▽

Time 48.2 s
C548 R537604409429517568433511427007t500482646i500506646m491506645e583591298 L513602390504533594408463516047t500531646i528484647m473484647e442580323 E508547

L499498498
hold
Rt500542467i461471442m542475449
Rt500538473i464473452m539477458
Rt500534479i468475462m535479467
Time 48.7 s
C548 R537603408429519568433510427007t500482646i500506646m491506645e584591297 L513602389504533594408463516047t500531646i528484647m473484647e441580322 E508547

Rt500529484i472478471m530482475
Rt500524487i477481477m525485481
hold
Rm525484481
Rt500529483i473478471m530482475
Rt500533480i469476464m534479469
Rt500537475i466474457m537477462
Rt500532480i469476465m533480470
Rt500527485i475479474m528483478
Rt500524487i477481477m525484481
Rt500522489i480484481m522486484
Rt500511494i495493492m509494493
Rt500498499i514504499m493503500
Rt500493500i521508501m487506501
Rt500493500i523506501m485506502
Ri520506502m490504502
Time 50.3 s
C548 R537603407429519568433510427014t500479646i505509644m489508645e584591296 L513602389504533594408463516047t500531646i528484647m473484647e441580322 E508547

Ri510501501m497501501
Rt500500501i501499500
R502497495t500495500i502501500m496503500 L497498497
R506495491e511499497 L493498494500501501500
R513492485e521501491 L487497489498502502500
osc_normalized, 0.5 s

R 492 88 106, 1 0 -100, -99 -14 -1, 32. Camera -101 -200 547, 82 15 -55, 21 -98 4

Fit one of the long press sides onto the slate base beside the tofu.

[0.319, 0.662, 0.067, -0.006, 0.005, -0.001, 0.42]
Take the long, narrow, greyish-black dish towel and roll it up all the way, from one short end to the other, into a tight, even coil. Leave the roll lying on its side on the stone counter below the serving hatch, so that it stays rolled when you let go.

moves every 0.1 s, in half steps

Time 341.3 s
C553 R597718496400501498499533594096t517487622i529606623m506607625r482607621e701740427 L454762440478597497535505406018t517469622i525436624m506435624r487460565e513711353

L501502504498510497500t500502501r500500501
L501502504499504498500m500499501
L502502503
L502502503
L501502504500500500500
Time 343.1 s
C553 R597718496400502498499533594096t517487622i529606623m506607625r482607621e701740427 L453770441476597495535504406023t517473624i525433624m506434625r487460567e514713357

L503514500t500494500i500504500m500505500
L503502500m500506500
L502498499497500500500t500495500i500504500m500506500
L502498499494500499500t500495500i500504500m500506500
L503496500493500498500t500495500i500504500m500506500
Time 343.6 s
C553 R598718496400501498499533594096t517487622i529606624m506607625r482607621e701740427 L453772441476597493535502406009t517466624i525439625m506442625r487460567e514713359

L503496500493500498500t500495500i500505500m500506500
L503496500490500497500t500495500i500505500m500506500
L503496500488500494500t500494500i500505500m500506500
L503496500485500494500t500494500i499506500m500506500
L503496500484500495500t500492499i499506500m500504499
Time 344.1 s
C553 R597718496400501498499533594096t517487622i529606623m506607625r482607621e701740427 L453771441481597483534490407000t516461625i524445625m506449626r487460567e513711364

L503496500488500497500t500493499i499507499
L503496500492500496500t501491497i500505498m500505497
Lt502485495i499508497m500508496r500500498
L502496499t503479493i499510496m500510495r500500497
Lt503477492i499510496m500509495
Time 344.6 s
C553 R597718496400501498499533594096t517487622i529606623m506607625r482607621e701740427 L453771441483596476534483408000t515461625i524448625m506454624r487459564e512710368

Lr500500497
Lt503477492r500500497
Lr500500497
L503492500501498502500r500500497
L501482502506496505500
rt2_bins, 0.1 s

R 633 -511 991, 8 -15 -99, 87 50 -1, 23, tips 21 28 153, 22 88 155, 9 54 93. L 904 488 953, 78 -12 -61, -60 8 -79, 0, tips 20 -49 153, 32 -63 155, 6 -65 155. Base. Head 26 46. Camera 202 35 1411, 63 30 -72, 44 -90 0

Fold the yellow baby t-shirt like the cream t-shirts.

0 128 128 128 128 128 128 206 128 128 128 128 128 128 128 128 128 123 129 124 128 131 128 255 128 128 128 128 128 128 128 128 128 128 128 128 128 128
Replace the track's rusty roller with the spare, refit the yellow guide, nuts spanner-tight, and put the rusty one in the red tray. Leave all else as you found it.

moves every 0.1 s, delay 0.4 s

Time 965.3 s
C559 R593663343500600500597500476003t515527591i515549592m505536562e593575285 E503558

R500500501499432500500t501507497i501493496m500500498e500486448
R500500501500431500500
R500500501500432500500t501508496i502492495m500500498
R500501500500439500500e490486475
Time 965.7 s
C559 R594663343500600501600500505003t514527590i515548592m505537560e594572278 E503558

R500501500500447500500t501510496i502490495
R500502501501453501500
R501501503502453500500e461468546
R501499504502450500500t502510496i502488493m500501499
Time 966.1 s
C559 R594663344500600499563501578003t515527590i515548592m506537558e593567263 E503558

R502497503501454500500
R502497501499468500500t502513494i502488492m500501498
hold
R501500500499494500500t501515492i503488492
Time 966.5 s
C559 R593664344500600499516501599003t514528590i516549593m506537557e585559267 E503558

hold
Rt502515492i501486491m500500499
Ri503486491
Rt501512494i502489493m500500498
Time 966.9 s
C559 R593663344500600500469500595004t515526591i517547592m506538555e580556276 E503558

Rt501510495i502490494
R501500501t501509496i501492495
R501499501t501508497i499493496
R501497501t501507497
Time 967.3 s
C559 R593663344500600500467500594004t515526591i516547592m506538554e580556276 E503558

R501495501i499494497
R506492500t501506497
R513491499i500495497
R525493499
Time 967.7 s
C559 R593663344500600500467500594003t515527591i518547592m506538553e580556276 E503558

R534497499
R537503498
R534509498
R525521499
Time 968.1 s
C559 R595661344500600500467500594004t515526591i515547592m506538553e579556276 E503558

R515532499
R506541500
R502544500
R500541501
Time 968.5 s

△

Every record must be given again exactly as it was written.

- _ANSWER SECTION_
Time 48.2 s
C548 R537604409429517568433511427007t500482646i500506646m491506645e583591298 L513602390504533594408463516047t500531646i528484647m473484647e442580323 E508547

L499498498
hold
Rt500542467i461471442m542475449
Rt500538473i464473452m539477458
Rt500534479i468475462m535479467
Time 48.7 s
C548 R537603408429519568433510427007t500482646i500506646m491506645e584591297 L513602389504533594408463516047t500531646i528484647m473484647e441580322 E508547

Rt500529484i472478471m530482475
Rt500524487i477481477m525485481
hold
Rm525484481
Rt500529483i473478471m530482475
Rt500533480i469476464m534479469
Rt500537475i466474457m537477462
Rt500532480i469476465m533480470
Rt500527485i475479474m528483478
Rt500524487i477481477m525484481
Rt500522489i480484481m522486484
Rt500511494i495493492m509494493
Rt500498499i514504499m493503500
Rt500493500i521508501m487506501
Rt500493500i523506501m485506502
Ri520506502m490504502
Time 50.3 s
C548 R537603407429519568433510427014t500479646i505509644m489508645e584591296 L513602389504533594408463516047t500531646i528484647m473484647e441580322 E508547

Ri510501501m497501501
Rt500500501i501499500
R502497495t500495500i502501500m496503500 L497498497
R506495491e511499497 L493498494500501501500
R513492485e521501491 L487497489498502502500
osc_normalized, 0.5 s

R 492 88 106, 1 0 -100, -99 -14 -1, 32. Camera -101 -200 547, 82 15 -55, 21 -98 4

Fit one of the long press sides onto the slate base beside the tofu.

[0.319, 0.662, 0.067, -0.006, 0.005, -0.001, 0.42]
Take the long, narrow, greyish-black dish towel and roll it up all the way, from one short end to the other, into a tight, even coil. Leave the roll lying on its side on the stone counter below the serving hatch, so that it stays rolled when you let go.

moves every 0.1 s, in half steps

Time 341.3 s
C553 R597718496400501498499533594096t517487622i529606623m506607625r482607621e701740427 L454762440478597497535505406018t517469622i525436624m506435624r487460565e513711353

L501502504498510497500t500502501r500500501
L501502504499504498500m500499501
L502502503
L502502503
L501502504500500500500
Time 343.1 s
C553 R597718496400502498499533594096t517487622i529606623m506607625r482607621e701740427 L453770441476597495535504406023t517473624i525433624m506434625r487460567e514713357

L503514500t500494500i500504500m500505500
L503502500m500506500
L502498499497500500500t500495500i500504500m500506500
L502498499494500499500t500495500i500504500m500506500
L503496500493500498500t500495500i500504500m500506500
Time 343.6 s
C553 R598718496400501498499533594096t517487622i529606624m506607625r482607621e701740427 L453772441476597493535502406009t517466624i525439625m506442625r487460567e514713359

L503496500493500498500t500495500i500505500m500506500
L503496500490500497500t500495500i500505500m500506500
L503496500488500494500t500494500i500505500m500506500
L503496500485500494500t500494500i499506500m500506500
L503496500484500495500t500492499i499506500m500504499
Time 344.1 s
C553 R597718496400501498499533594096t517487622i529606623m506607625r482607621e701740427 L453771441481597483534490407000t516461625i524445625m506449626r487460567e513711364

L503496500488500497500t500493499i499507499
L503496500492500496500t501491497i500505498m500505497
Lt502485495i499508497m500508496r500500498
L502496499t503479493i499510496m500510495r500500497
Lt503477492i499510496m500509495
Time 344.6 s
C553 R597718496400501498499533594096t517487622i529606623m506607625r482607621e701740427 L453771441483596476534483408000t515461625i524448625m506454624r487459564e512710368

Lr500500497
Lt503477492r500500497
Lr500500497
L503492500501498502500r500500497
L501482502506496505500
rt2_bins, 0.1 s

R 633 -511 991, 8 -15 -99, 87 50 -1, 23, tips 21 28 153, 22 88 155, 9 54 93. L 904 488 953, 78 -12 -61, -60 8 -79, 0, tips 20 -49 153, 32 -63 155, 6 -65 155. Base. Head 26 46. Camera 202 35 1411, 63 30 -72, 44 -90 0

Fold the yellow baby t-shirt like the cream t-shirts.

0 128 128 128 128 128 128 206 128 128 128 128 128 128 128 128 128 123 129 124 128 131 128 255 128 128 128 128 128 128 128 128 128 128 128 128 128 128
Replace the track's rusty roller with the spare, refit the yellow guide, nuts spanner-tight, and put the rusty one in the red tray. Leave all else as you found it.

moves every 0.1 s, delay 0.4 s

Time 965.3 s
C559 R593663343500600500597500476003t515527591i515549592m505536562e593575285 E503558

R500500501499432500500t501507497i501493496m500500498e500486448
R500500501500431500500
R500500501500432500500t501508496i502492495m500500498
R500501500500439500500e490486475
Time 965.7 s
C559 R594663343500600501600500505003t514527590i515548592m505537560e594572278 E503558

R500501500500447500500t501510496i502490495
R500502501501453501500
R501501503502453500500e461468546
R501499504502450500500t502510496i502488493m500501499
Time 966.1 s
C559 R594663344500600499563501578003t515527590i515548592m506537558e593567263 E503558

R502497503501454500500
R502497501499468500500t502513494i502488492m500501498
hold
R501500500499494500500t501515492i503488492
Time 966.5 s
C559 R593664344500600499516501599003t514528590i516549593m506537557e585559267 E503558

hold
Rt502515492i501486491m500500499
Ri503486491
Rt501512494i502489493m500500498
Time 966.9 s
C559 R593663344500600500469500595004t515526591i517547592m506538555e580556276 E503558

Rt501510495i502490494
R501500501t501509496i501492495
R501499501t501508497i499493496
R501497501t501507497
Time 967.3 s
C559 R593663344500600500467500594004t515526591i516547592m506538554e580556276 E503558

R501495501i499494497
R506492500t501506497
R513491499i500495497
R525493499
Time 967.7 s
C559 R593663344500600500467500594003t515527591i518547592m506538553e580556276 E503558

R534497499
R537503498
R534509498
R525521499
Time 968.1 s
C559 R595661344500600500467500594004t515526591i515547592m506538553e579556276 E503558

R515532499
R506541500
R502544500
R500541501
Time 968.5 s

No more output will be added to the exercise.